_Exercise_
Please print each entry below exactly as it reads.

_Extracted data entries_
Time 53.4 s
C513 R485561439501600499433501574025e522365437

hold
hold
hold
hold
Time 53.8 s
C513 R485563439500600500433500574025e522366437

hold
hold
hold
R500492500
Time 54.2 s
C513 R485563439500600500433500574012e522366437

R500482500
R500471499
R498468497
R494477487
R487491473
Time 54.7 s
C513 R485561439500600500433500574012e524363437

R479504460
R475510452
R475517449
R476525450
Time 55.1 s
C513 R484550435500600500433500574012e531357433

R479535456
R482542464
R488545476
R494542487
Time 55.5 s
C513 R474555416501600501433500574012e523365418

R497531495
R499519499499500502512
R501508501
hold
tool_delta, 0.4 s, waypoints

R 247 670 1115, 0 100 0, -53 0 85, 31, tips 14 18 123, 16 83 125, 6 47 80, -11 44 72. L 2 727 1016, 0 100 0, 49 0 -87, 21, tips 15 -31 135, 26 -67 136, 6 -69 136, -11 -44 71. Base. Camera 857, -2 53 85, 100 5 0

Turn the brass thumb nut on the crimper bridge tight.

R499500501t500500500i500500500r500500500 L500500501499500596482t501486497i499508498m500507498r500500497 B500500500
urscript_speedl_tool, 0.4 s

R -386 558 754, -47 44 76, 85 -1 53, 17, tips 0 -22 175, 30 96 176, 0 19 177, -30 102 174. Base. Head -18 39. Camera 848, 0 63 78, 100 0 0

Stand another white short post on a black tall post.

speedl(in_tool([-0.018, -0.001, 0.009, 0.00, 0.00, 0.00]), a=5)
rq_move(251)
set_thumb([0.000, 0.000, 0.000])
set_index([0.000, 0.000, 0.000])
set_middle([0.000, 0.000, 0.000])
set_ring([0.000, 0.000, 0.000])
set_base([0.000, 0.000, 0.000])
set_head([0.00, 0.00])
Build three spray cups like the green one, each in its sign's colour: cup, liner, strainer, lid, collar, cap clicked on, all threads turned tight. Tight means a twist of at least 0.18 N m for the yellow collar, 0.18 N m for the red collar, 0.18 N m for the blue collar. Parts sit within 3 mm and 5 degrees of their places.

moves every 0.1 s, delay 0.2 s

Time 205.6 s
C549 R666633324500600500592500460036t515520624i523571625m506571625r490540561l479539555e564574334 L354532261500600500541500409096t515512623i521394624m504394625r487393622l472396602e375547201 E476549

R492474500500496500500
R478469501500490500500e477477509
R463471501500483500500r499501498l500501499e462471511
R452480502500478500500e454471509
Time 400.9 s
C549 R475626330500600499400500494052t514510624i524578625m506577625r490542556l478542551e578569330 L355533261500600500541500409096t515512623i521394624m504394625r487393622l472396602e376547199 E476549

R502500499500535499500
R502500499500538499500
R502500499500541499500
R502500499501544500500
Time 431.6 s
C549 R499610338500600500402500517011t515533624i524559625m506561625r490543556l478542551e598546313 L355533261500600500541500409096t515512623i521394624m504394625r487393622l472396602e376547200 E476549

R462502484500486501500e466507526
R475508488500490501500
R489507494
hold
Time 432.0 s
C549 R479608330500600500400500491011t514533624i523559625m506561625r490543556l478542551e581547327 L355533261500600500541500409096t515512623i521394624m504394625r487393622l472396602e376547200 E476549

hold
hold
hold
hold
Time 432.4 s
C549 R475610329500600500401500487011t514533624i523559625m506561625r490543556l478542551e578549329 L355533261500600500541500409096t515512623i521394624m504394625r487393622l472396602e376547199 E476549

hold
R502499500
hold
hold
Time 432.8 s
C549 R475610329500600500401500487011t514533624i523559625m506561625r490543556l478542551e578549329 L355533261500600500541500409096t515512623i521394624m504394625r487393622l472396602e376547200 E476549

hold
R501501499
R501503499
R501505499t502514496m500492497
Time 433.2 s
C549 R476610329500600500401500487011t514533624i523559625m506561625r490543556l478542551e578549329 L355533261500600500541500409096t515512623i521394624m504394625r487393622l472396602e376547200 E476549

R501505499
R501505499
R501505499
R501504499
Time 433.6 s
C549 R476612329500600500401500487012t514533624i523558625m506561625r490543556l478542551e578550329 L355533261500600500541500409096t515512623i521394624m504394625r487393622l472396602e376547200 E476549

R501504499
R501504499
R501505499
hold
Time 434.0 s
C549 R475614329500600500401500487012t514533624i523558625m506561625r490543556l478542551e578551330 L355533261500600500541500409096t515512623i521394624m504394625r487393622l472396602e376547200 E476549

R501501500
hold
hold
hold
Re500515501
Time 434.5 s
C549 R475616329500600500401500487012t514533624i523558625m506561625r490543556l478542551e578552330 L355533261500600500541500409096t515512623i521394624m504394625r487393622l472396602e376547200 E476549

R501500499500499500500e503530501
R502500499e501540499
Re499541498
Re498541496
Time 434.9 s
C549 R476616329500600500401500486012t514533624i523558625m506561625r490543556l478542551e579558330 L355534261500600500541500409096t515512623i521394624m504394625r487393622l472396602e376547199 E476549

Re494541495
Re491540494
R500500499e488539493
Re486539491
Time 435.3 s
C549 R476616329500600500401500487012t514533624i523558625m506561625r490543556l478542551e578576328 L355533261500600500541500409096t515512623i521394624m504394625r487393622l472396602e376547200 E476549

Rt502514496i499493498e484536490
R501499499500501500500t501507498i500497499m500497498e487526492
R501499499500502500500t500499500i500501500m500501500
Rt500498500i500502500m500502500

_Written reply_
Time 53.4 s
C513 R485561439501600499433501574025e522365437

hold
hold
hold
hold
Time 53.8 s
C513 R485563439500600500433500574025e522366437

hold
hold
hold
R500492500
Time 54.2 s
C513 R485563439500600500433500574012e522366437

R500482500
R500471499
R498468497
R494477487
R487491473
Time 54.7 s
C513 R485561439500600500433500574012e524363437

R479504460
R475510452
R475517449
R476525450
Time 55.1 s
C513 R484550435500600500433500574012e531357433

R479535456
R482542464
R488545476
R494542487
Time 55.5 s
C513 R474555416501600501433500574012e523365418

R497531495
R499519499499500502512
R501508501
hold
tool_delta, 0.4 s, waypoints

R 247 670 1115, 0 100 0, -53 0 85, 31, tips 14 18 123, 16 83 125, 6 47 80, -11 44 72. L 2 727 1016, 0 100 0, 49 0 -87, 21, tips 15 -31 135, 26 -67 136, 6 -69 136, -11 -44 71. Base. Camera 857, -2 53 85, 100 5 0

Turn the brass thumb nut on the crimper bridge tight.

R499500501t500500500i500500500r500500500 L500500501499500596482t501486497i499508498m500507498r500500497 B500500500
urscript_speedl_tool, 0.4 s

R -386 558 754, -47 44 76, 85 -1 53, 17, tips 0 -22 175, 30 96 176, 0 19 177, -30 102 174. Base. Head -18 39. Camera 848, 0 63 78, 100 0 0

Stand another white short post on a black tall post.

speedl(in_tool([-0.018, -0.001, 0.009, 0.00, 0.00, 0.00]), a=5)
rq_move(251)
set_thumb([0.000, 0.000, 0.000])
set_index([0.000, 0.000, 0.000])
set_middle([0.000, 0.000, 0.000])
set_ring([0.000, 0.000, 0.000])
set_base([0.000, 0.000, 0.000])
set_head([0.00, 0.00])
Build three spray cups like the green one, each in its sign's colour: cup, liner, strainer, lid, collar, cap clicked on, all threads turned tight. Tight means a twist of at least 0.18 N m for the yellow collar, 0.18 N m for the red collar, 0.18 N m for the blue collar. Parts sit within 3 mm and 5 degrees of their places.

moves every 0.1 s, delay 0.2 s

Time 205.6 s
C549 R666633324500600500592500460036t515520624i523571625m506571625r490540561l479539555e564574334 L354532261500600500541500409096t515512623i521394624m504394625r487393622l472396602e375547201 E476549

R492474500500496500500
R478469501500490500500e477477509
R463471501500483500500r499501498l500501499e462471511
R452480502500478500500e454471509
Time 400.9 s
C549 R475626330500600499400500494052t514510624i524578625m506577625r490542556l478542551e578569330 L355533261500600500541500409096t515512623i521394624m504394625r487393622l472396602e376547199 E476549

R502500499500535499500
R502500499500538499500
R502500499500541499500
R502500499501544500500
Time 431.6 s
C549 R499610338500600500402500517011t515533624i524559625m506561625r490543556l478542551e598546313 L355533261500600500541500409096t515512623i521394624m504394625r487393622l472396602e376547200 E476549

R462502484500486501500e466507526
R475508488500490501500
R489507494
hold
Time 432.0 s
C549 R479608330500600500400500491011t514533624i523559625m506561625r490543556l478542551e581547327 L355533261500600500541500409096t515512623i521394624m504394625r487393622l472396602e376547200 E476549

hold
hold
hold
hold
Time 432.4 s
C549 R475610329500600500401500487011t514533624i523559625m506561625r490543556l478542551e578549329 L355533261500600500541500409096t515512623i521394624m504394625r487393622l472396602e376547199 E476549

hold
R502499500
hold
hold
Time 432.8 s
C549 R475610329500600500401500487011t514533624i523559625m506561625r490543556l478542551e578549329 L355533261500600500541500409096t515512623i521394624m504394625r487393622l472396602e376547200 E476549

hold
R501501499
R501503499
R501505499t502514496m500492497
Time 433.2 s
C549 R476610329500600500401500487011t514533624i523559625m506561625r490543556l478542551e578549329 L355533261500600500541500409096t515512623i521394624m504394625r487393622l472396602e376547200 E476549

R501505499
R501505499
R501505499
R501504499
Time 433.6 s
C549 R476612329500600500401500487012t514533624i523558625m506561625r490543556l478542551e578550329 L355533261500600500541500409096t515512623i521394624m504394625r487393622l472396602e376547200 E476549

R501504499
R501504499
R501505499
hold
Time 434.0 s
C549 R475614329500600500401500487012t514533624i523558625m506561625r490543556l478542551e578551330 L355533261500600500541500409096t515512623i521394624m504394625r487393622l472396602e376547200 E476549

R501501500
hold
hold
hold
Re500515501
Time 434.5 s
C549 R475616329500600500401500487012t514533624i523558625m506561625r490543556l478542551e578552330 L355533261500600500541500409096t515512623i521394624m504394625r487393622l472396602e376547200 E476549

R501500499500499500500e503530501
R502500499e501540499
Re499541498
Re498541496
Time 434.9 s
C549 R476616329500600500401500486012t514533624i523558625m506561625r490543556l478542551e579558330 L355534261500600500541500409096t515512623i521394624m504394625r487393622l472396602e376547199 E476549

Re494541495
Re491540494
R500500499e488539493
Re486539491
Time 435.3 s
C549 R476616329500600500401500487012t514533624i523558625m506561625r490543556l478542551e578576328 L355533261500600500541500409096t515512623i521394624m504394625r487393622l472396602e376547200 E476549

Rt502514496i499493498e484536490
R501499499500501500500t501507498i500497499m500497498e487526492
R501499499500502500500t500499500i500501500m500501500
Rt500498500i500502500m500502500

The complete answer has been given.